Il ne faisait pas bon être républicain sous la Monarchie de Juillet. Le 14 avril 1834 il se produisit à Paris un soulèvement populaire, consécutif à l'insurrection des canuts à  Lyon le 9 avril. Ces manifestations étaient causées par les mesures antirépublicaines prises par Adolphe Thiers en tant que Ministre de l’Intérieur, en particulier des lois restreignant  la liberté d’association. Au passage d’un détachement militaire devant une barricade  rue Transnonain [1], à Paris, un coup de feu est tiré depuis une maison située au numéro 12. Un officier est tué. Les soldats investissent la maison et massacrent sans distinction tous les habitants : hommes de tous âges mais aussi femmes et enfants. La brigade est commandée par le futur maréchal Bugeaud. Bien qu’il n’ait pas directement participé à cet événement la population parisienne, en état de stupeur, le lui reprochera longtemps.

Transnonain Daumier

Cet événement inspira à Honoré Daumier une lithographie d’une expressivité et d'un réalisme tels qu’on la considère généralement comme une véritable œuvre d'art. Elle fut publiée dans L'Association mensuelle du 24 septembre 1834, le magazine de Charles Philipon qui était également le fondateur du Charivari.

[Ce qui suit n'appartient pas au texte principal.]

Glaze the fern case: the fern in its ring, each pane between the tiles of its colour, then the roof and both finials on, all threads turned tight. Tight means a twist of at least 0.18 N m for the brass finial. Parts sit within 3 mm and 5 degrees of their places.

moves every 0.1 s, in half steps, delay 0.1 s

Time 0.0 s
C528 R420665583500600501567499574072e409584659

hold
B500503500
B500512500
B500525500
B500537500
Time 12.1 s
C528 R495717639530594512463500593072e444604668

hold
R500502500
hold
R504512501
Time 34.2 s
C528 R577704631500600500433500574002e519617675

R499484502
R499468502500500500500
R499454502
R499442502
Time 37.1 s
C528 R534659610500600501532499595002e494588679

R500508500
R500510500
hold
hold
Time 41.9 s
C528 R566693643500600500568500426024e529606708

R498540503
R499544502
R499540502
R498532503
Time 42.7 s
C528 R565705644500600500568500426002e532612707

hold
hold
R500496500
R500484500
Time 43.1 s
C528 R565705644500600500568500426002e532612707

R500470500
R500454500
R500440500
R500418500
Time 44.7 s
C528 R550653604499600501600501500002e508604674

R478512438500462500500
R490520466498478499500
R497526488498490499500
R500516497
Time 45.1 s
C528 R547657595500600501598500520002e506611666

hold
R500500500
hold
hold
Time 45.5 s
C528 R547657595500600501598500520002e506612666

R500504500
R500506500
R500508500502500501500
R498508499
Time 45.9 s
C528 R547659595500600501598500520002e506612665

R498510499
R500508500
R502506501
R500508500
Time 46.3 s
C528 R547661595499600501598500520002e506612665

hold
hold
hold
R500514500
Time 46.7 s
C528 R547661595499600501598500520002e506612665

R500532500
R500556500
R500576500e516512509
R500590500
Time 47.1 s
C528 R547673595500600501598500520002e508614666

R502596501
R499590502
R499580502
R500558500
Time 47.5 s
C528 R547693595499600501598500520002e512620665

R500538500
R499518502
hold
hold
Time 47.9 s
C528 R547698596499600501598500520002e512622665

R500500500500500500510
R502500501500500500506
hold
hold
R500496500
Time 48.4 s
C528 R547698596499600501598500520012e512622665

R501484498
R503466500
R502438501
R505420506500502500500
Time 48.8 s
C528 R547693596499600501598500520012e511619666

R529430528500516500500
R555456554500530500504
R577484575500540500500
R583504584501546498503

Baudelaire écrira en 1857 à propos de l'évocation graphique de ce massacre : « Ce n'est pas précisément de la caricature, c'est de l'histoire, de la triviale et terrible réalité ». Gustave Flaubert reprendra le thème en 1869 dans  L’Éducation sentimentale : « Un jour, — à quinze ans, — dans la rue Transnonain, devant la boutique d’un épicier, il avait vu des soldats la baïonnette rouge de sang, avec des cheveux collés à la crosse de leur fusil ; depuis ce temps-là, le Gouvernement l’exaspérait comme l’incarnation même de l’Injustice. »


[1] Elle s'est appelée successivement rue Trousse-Nonnain, rue Trace-putain, rue Tasse-Nonnain puis rue Transnonain. Elle deviendra une partie de la rue Beaubourg en 1851.